Well there's an obvious "bug" to fix in our stack regarding HUB power
sources, I don't know if that's the one you're hitting but we can try :)

When a device is attached the stack gets its power usage from the
configuration descriptor.  But the logic to check if the hub this device
is attached to has enough power budget is dumb and does not work well
with multiple devices below the same hub.

Instead of making a guess about how much power can be drained by a port
we should really keep track of the power available per hub. 

If you're curious grep for 'powersrc' in sys/dev/usb.

I have this on my TODO list because SuperSpeed devices do things
slightly differently.  I'll try to cook a diff, but it will be for after
5.7.



Re: fix stuck cancelled ehci xfers (ehci_idone: ex=%p is done!)

2015-02-27 Thread Stefan Sperling
On Thu, Feb 26, 2015 at 10:45:01PM +0100, Stefan Sperling wrote:
> There are other issues which are not fixed by this diff and which
> my diff did not fix either.

> But these are bugs we can investigate another day.
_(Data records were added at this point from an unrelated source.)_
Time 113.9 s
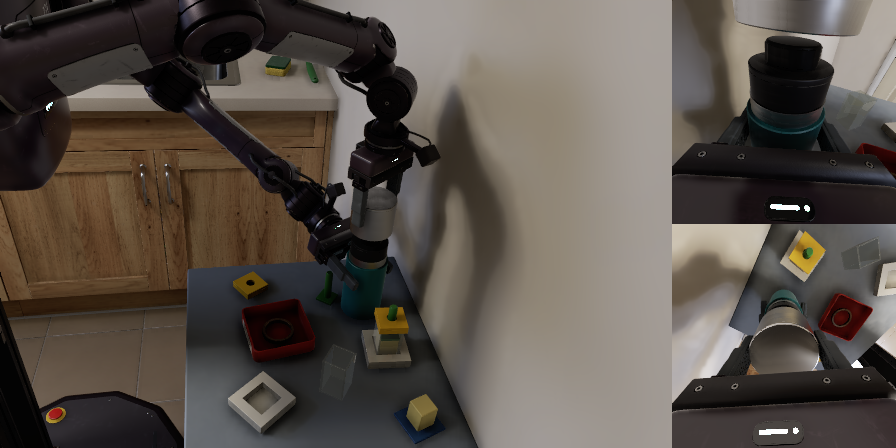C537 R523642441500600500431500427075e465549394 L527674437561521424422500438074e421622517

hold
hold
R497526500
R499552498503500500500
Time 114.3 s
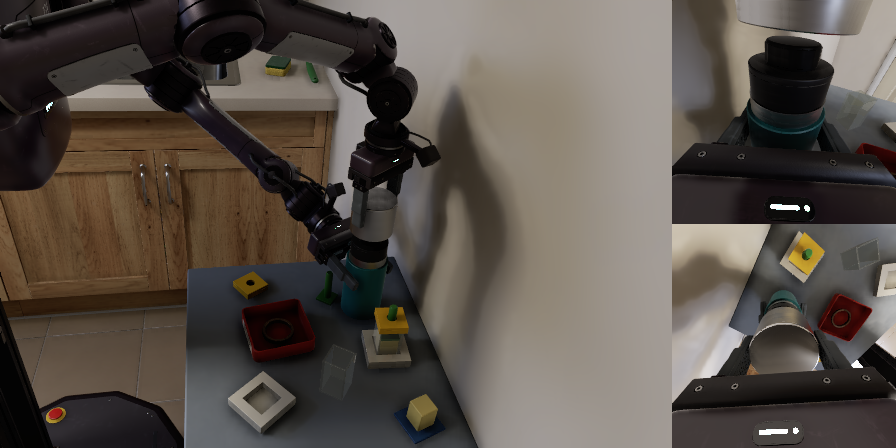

Happy travels!

I suppose there might well be power supply issues when chaining too many
passive hubs and devices off a single USB port on the host controller.
I've now put an active USB hub (separate power source) at the end of
my long-cable hub and so far things are looking good. I'll report back
if my problems appear in this configuration, too.

My setup changed from

[ehci host]<--[usb extension cable hub]<--[usb keyboard (+hub)]<--[usb mouse]

to this:
 [power adapter]
   |
   V
[ehci host]<--[usb extension cable hub]<--[active hub]<--[usb keyboard (+hub)]
  ^
  |
  +--[usb mouse]



Re: fix stuck cancelled ehci xfers (ehci_idone: ex=%p is done!)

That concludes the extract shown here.